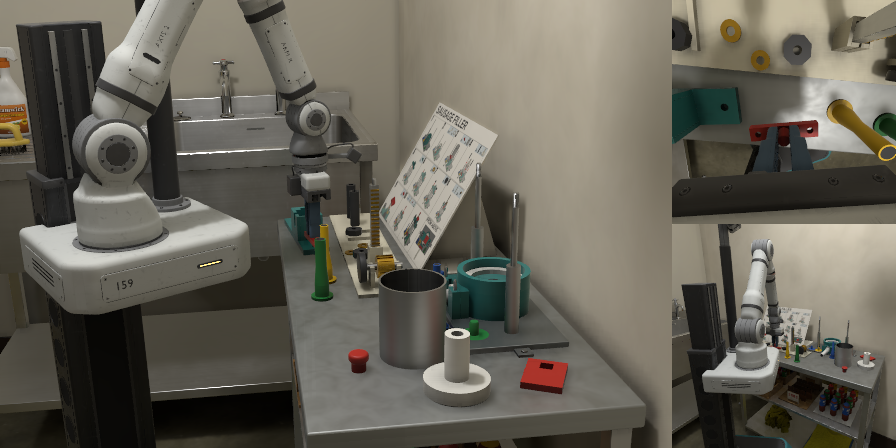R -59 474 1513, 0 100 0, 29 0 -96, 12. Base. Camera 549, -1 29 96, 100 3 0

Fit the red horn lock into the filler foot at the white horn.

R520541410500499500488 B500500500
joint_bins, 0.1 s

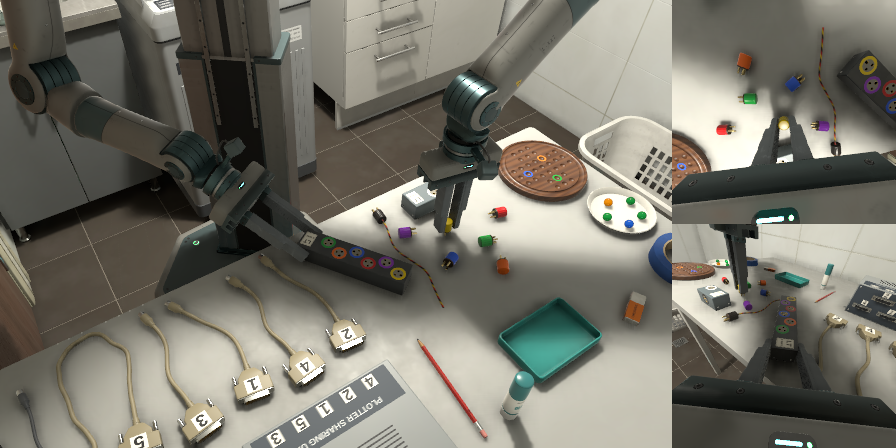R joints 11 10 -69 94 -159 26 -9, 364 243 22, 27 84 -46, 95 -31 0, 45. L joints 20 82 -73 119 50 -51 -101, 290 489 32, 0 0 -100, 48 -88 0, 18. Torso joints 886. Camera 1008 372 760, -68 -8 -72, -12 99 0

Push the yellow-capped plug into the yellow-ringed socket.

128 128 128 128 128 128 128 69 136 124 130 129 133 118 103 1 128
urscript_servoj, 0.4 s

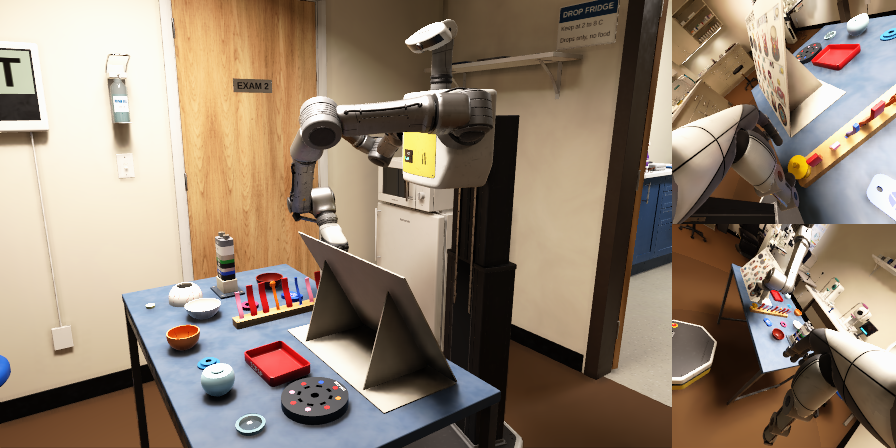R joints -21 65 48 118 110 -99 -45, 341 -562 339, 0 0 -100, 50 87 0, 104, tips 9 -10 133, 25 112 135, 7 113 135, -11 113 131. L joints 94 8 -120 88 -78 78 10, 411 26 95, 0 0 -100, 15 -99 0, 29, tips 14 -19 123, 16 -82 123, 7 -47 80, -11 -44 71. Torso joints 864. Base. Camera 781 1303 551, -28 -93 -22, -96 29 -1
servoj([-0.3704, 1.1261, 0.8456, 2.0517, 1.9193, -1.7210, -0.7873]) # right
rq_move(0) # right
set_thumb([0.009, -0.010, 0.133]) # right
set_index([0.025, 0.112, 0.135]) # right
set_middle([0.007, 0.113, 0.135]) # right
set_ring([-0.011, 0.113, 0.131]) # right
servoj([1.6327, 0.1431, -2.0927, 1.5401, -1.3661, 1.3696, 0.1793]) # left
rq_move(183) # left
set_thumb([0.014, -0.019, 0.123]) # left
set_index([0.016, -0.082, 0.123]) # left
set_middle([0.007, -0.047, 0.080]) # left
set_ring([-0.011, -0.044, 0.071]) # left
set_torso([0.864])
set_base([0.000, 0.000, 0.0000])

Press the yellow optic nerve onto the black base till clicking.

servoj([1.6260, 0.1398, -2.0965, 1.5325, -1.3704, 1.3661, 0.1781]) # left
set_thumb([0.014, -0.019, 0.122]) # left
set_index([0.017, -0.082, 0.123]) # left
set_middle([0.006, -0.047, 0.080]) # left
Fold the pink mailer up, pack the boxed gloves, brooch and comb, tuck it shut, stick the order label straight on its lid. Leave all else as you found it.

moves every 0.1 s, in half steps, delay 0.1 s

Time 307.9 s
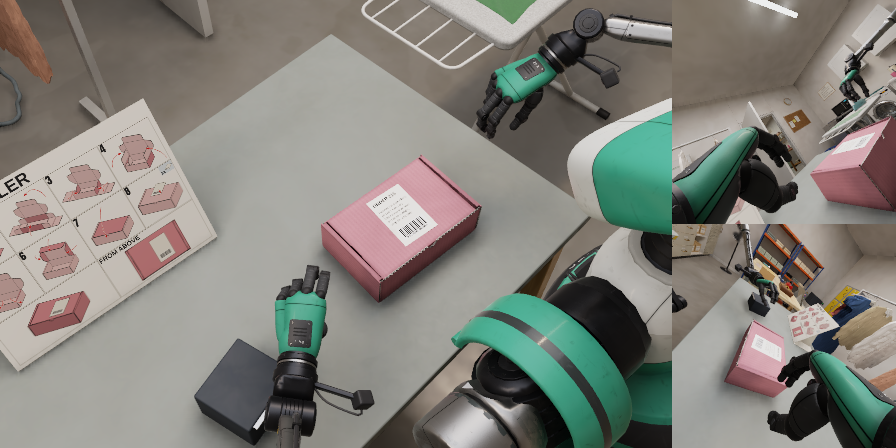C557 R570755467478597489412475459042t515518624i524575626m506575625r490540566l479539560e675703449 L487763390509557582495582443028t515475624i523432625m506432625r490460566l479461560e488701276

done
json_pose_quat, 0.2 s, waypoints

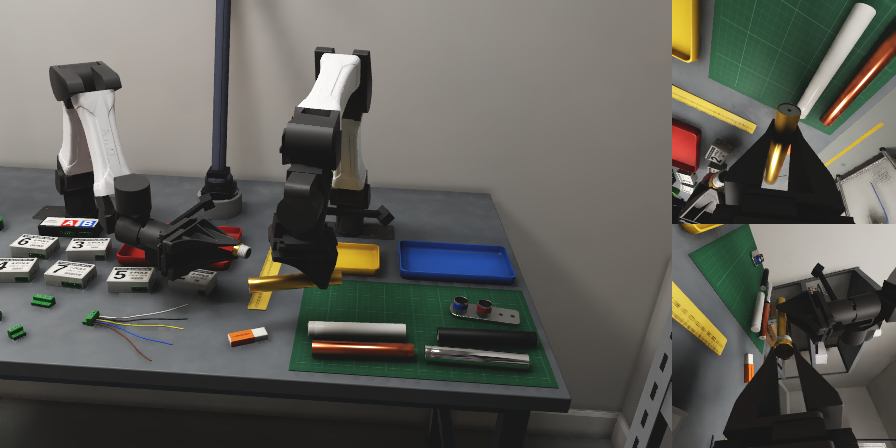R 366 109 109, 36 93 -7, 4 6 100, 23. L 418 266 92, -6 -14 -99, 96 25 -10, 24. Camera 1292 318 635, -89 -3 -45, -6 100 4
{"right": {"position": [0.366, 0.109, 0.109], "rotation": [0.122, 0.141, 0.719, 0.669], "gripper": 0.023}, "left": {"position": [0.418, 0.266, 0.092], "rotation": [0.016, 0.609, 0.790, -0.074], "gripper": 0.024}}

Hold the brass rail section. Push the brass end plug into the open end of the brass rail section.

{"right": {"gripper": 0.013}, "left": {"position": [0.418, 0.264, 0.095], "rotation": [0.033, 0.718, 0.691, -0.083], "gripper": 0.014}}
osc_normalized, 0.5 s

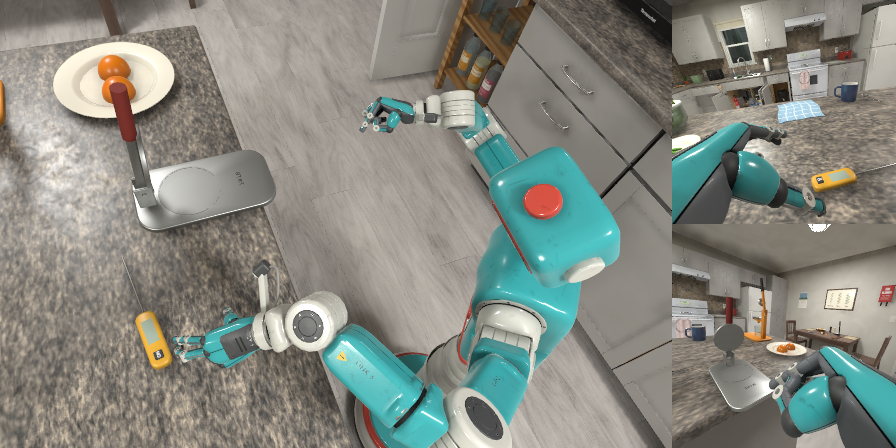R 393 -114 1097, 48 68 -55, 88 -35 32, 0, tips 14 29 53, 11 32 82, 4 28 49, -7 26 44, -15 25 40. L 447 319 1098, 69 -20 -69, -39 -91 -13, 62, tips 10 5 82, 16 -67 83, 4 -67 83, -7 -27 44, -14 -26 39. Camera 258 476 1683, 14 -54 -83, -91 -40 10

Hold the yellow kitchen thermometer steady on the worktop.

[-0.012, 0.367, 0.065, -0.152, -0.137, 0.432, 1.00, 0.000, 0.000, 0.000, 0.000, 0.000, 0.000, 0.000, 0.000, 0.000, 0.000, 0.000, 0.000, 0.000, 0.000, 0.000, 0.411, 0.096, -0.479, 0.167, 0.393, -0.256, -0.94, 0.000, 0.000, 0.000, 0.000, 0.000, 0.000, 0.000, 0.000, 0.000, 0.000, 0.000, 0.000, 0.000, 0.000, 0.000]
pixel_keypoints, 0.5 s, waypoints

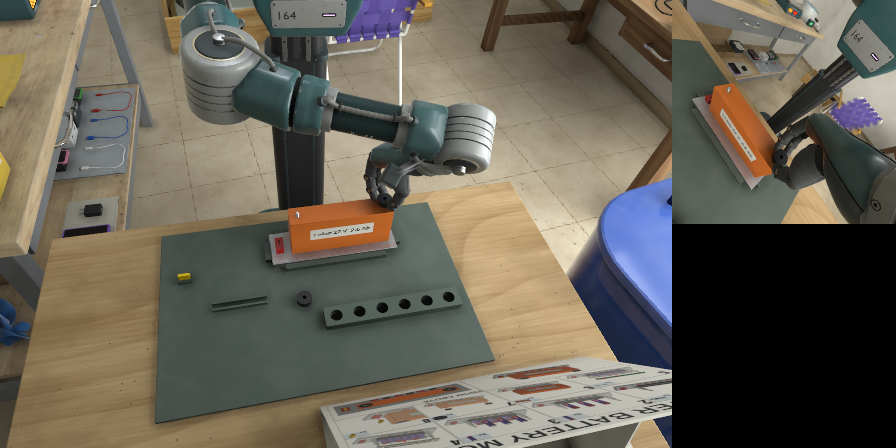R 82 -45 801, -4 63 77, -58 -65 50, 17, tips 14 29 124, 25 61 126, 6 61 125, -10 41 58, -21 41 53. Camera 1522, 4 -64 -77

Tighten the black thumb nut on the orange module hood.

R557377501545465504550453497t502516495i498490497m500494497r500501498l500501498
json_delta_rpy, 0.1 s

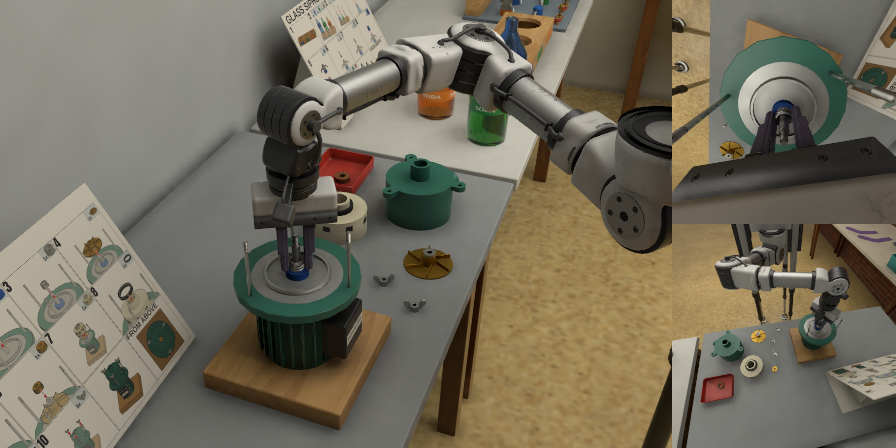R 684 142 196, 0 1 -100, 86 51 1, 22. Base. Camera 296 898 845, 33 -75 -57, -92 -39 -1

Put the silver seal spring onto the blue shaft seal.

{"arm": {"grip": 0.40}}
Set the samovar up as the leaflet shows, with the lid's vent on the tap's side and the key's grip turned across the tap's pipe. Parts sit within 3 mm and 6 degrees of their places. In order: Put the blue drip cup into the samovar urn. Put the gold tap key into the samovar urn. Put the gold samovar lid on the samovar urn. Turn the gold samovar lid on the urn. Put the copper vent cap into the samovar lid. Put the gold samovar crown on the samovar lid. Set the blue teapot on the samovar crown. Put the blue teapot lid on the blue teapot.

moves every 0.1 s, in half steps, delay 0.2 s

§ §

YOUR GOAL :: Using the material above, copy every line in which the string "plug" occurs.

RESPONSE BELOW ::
Push the yellow-capped plug into the yellow-ringed socket.
Hold the brass rail section. Push the brass end plug into the open end of the brass rail section.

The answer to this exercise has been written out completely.